Open ShifaSZ opened 2 years ago
I would like to add another issue found last time before I forget. For the gCNV viewer in seqr, it always loads the data twice. It can be observed by checking the network status in the devtool
.
It can be solved by setting the doResize
parameter to false when calling the loadtrack
function like:
this.browser.loadTrack(track, false)
And also avoid passing in the tracks
parameter when calling igv.createBrowser. Instead, call loadTrack
with a false for doResize
in the then
clause.
Here is a quick patch for igv.js to fix the low-performance issue of the gCNV viewer:
Replace the first statement in the method of getFeatures
in class GCNVTrack
with:
const chrFeatures = await this.featureSource.getFeatures({
chr,
start: max(start-1000, 0), //0,
end: end+1000, //Number.MAX_VALUE
visibilityWindow: end - start,
});
Can you PR up the changes you describe in your comment for doResize
and loadTrack
? This seems like a real quick win for performance and while we don't have time for the more intensive solutions in this ticket, that should be quick enough that its worth doing now
For the "patch" you propose to IGV, I strongly disapprove of using patched dependencies. At some point we can propose a PR to the IGV library itself, but in the meantime we will continue to use it as is
Both TGG-Viewer and seqr integrate the Javascript version of IGV which also is called IGV.js.

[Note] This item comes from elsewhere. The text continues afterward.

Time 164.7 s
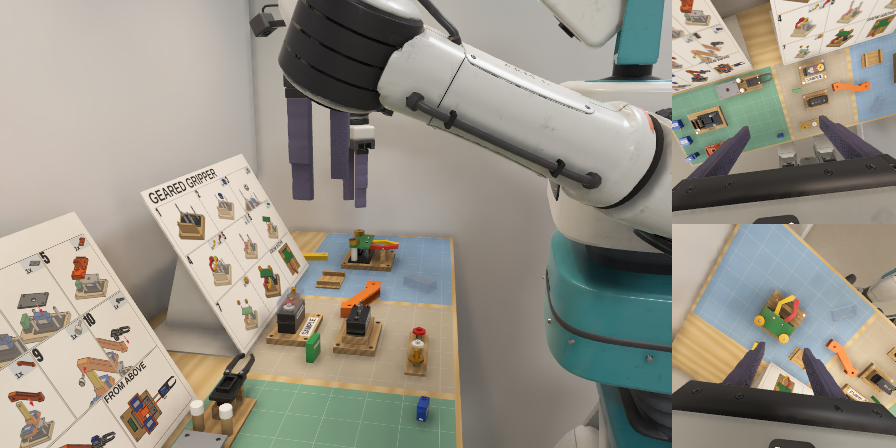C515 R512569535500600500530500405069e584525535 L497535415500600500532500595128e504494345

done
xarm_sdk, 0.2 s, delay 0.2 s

The IGV.js downloads data gCNV data very frequently and responds very slowly. Every time when opening a new gCNV track, zooming in/out, or resizing the gCNV tracks, the IGV will need to download all data rows for the current chromosome again.
For seqr, the IGV.js is even slower because a different version of Javascript core is used.

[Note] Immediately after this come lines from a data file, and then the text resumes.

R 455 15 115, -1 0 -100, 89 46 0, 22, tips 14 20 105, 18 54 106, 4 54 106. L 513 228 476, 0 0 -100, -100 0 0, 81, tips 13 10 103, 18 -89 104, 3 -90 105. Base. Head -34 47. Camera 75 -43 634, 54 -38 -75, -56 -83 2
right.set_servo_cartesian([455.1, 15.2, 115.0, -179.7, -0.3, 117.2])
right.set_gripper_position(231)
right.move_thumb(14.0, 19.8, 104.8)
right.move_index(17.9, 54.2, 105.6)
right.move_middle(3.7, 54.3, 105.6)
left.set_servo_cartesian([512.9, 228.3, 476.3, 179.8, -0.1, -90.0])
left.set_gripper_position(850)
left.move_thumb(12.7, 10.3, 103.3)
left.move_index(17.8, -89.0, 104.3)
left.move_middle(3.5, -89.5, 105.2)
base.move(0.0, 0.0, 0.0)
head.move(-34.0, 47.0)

See more detailed analysis in this doc.
As analyzed in the doc, we could probably take the below measurements to improve the performance: 1) We should figure out how to improve the performance of the “parseFloat” function by upgrading the core-js library.

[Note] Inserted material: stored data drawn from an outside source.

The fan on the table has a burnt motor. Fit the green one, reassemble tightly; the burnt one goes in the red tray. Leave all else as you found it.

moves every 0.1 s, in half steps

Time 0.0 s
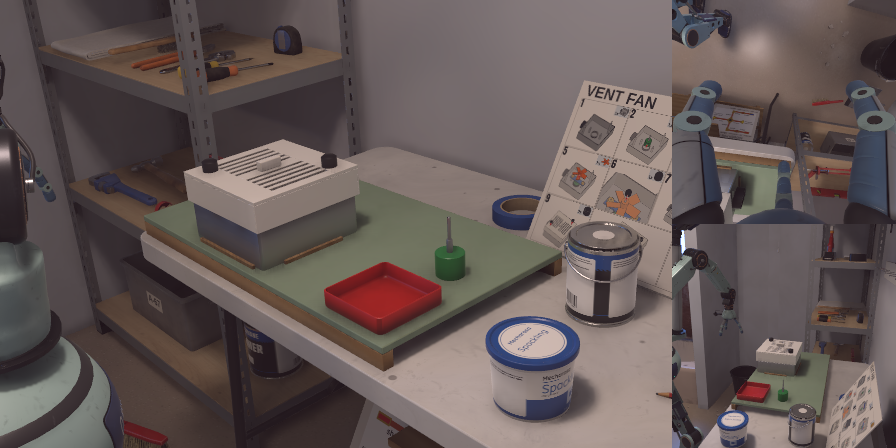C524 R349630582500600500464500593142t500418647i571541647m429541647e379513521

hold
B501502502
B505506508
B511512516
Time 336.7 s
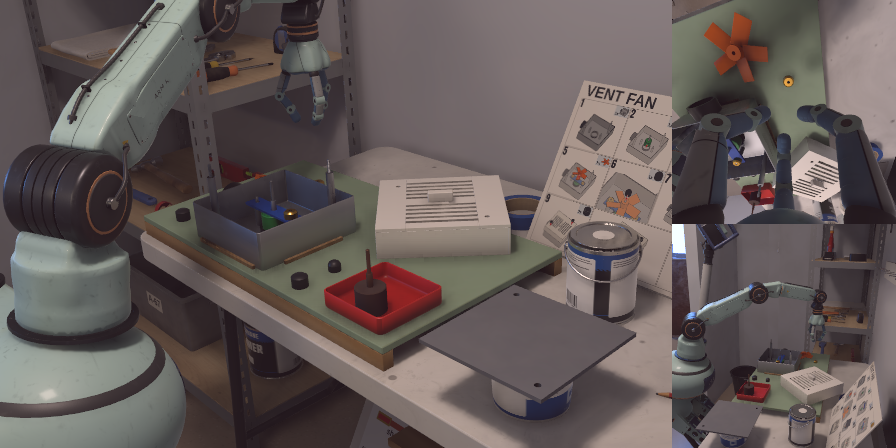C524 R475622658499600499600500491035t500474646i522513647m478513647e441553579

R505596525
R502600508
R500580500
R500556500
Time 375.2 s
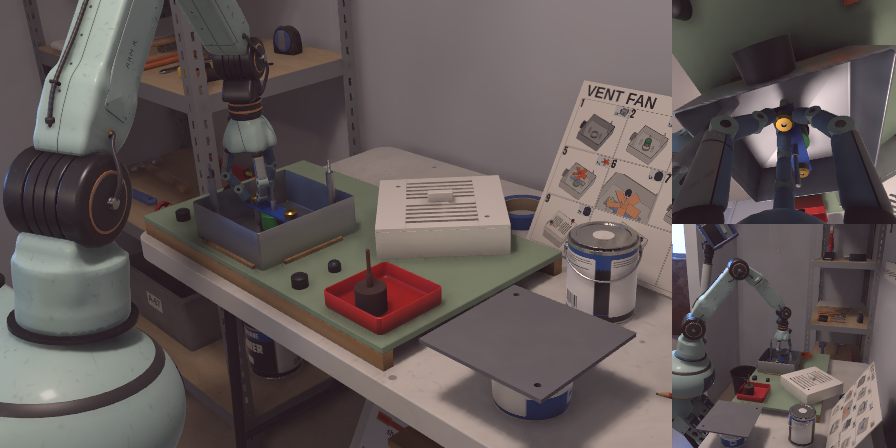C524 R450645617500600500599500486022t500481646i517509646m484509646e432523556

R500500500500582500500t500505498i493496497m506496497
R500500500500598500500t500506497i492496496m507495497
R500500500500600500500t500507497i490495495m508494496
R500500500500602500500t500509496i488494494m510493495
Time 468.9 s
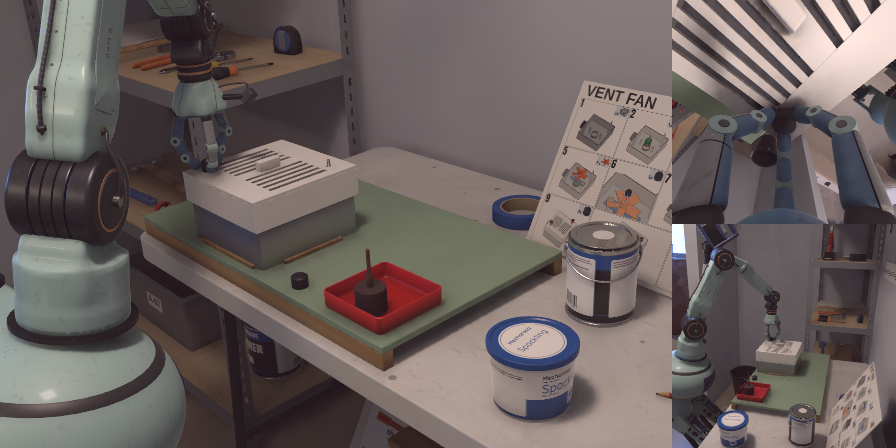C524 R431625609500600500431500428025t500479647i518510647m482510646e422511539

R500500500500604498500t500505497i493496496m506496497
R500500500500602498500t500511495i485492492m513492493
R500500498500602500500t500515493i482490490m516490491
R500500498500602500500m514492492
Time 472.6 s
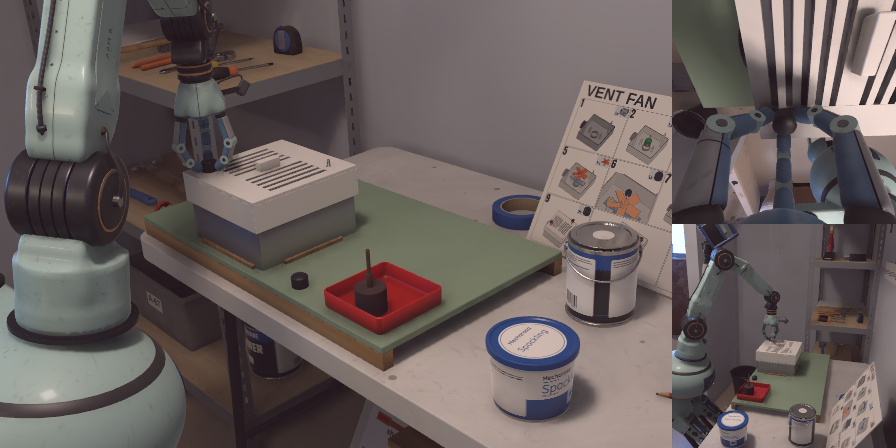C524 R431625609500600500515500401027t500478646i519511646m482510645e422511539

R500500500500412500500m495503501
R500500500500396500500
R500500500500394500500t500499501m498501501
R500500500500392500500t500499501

2) We may split the gCNV datasets into more clusters so that each cluster has fewer samples.
3) We may suggest IGV improvement for gCNV. One is to load the data for one time and reuse them when zooming in/out or changing location in the same chromosome. The other further optimization is to only load the gCNV data within or close to the visible window rather than load all data within the chromosome.